4. Subsidiary, Inc. is a wholly-owned subsidiary of Multi-National Corporation. Multi-National is a very profit-able worldwide conglomerate that counts its profits in the billions. Subsidiary wants to build a $100-million plant on land it owns. Its lender will provide financing at a reduced rate if the borrower is Multi-National instead of Subsidiary. In order to get the lower rate, Subsidiary conveys its land for market consideration to Multi-National and enters into a long-term lease of the new plant.
Under the majority's holding, each of the conveyances described above could be exempt from the transfer fee. Each of the conveyances described was necessary to obtain the financing desired. I cannot believe that the Legislature intended the exemption in section 77.25(10) to be so broadly construed. This construction violates the mandate that exemptions be narrowly construed. See, Ramrod, Inc. v. Dep't of Revenue, 64 Wis. 2d 499, 504 (1974).
Inconsistency. Such a broad reading of "provide" is inconsistent with the parallel term used in the exemption: "release." The statute exempts conveyances that "release security for a debt or obligation." On its face, this part of the exemption is fairly narrow, limited to conveyances that release a security interest, such as a satisfaction of mortgage. If this is the case, the majority's expansive construction of "provide" is inconsistent with the relatively narrow construction of "reason."
It seems odd that any preliminary conveyance that was necessary to obtain financing would be exempt, yet only a conveyance that actually releases a security interest would be eligible for the exemption under section 77.25(10). Perhaps a real estate developer conveys certain lots to a creditor to satisfy a debt that is secured by a mortgage against other lots still owned by the developer. Hopefully, one would not construe section 77.25(10) to include such a conveyance under section 77.25(10). This example, however, points out the inconsistency occasioned by the majority's construction of this exemption: a very broad exemption for conveyances related to the creation of a security interest, but a very narrow construction when it comes to the termination of a security interest.
For these reasons, I would affirm the action of respondent on the petition for redetermination.
Respectfully submitted,
Don M. Millis, Commissioner
1 "...[I]t is well-settled that administrative agencies are not bound by stare decisis...." Nelson Bros. v. Revenue Dept., 152 W.2d 746, 756 (Ct. App. 1989).

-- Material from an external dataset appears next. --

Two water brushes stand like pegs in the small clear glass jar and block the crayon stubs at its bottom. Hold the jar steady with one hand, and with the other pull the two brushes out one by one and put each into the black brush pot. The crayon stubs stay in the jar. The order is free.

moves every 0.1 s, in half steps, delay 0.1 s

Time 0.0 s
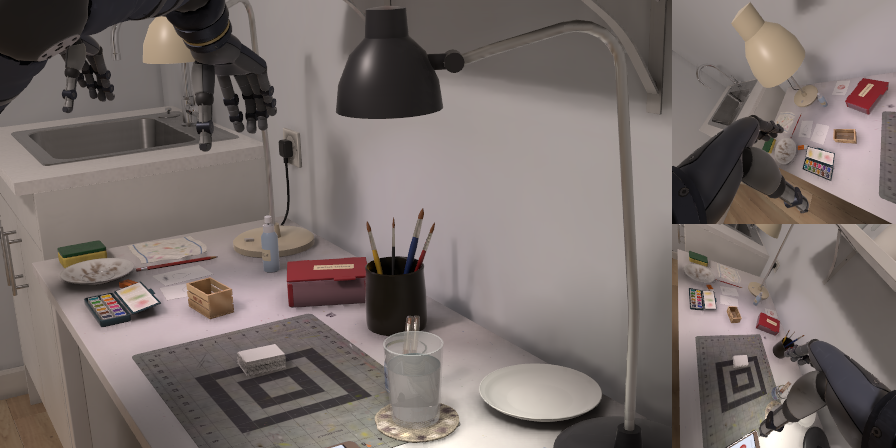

2 I disagree that the term "provide" is unambiguous. At a minimum, the statute is susceptible to two different, reasonable interpretations. Therefore, the statute is ambiguous. State v. Anderson, 160 Wis. 2d 435, 439 (Ct. App. 1991).
3 The use of the term "create" may have been a youthful indiscretion; the Treml majority opinion was the author's first dispositive order as a member of the Commission.
4 It is important to note that the test enumerated by the majority is not that the conveyance is necessary for the only possible financing option but, rather, any of a number of possible financing options considered by the taxpayer. In this case, the facts do not show that Whitehall Funding was the only lender that was willing to lend to petitioners.